Carolina prepared him well for his current position.  When asked what skills he’d kept with him from his graduate-student days, he said “The econometrics training is the most obviously useful preparation–both because I use it all the time, but also because it helps evaluate the quality and usefulness of other research results.  The macroeconomics courses were useful and provided a base for learning further at the Federal Reserve.  The background in labor economics has been very useful.  It may be the field of economics that touches and overlaps the most with others, with its own econometric rigor, micro modeling, and macroeconomic importance.”  In his current job, he’s “the data guy”.  That’s something he honed in Chapel Hill.

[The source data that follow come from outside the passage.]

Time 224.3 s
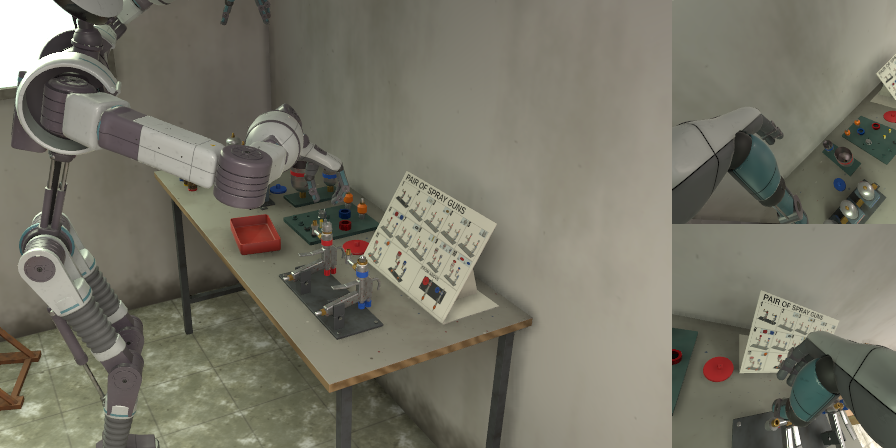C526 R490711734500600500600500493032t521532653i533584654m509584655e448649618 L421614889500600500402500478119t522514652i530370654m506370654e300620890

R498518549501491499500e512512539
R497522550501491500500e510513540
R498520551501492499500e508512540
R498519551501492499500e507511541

The biggest challenge these days is the commute.  He lives in Maryland and travels to and from New York most days.  That can be a blessing, though:  “Trading floors are busy.  A couple of hours on a train just to read can be unusually productive.”

The greatest pearl of wisdom from the faculty at Carolina?  Jonathan remembers Wilbert VanderKlaauw musing that “graduate work and the intellectual experience could be the greatest time in your life if it wasn’t for the small details of qualifying examinations, writing and defending the dissertation, and finding a job.”  Jonathan has shown that the intellectual experience stays with you through the years, even after the small details are far behind.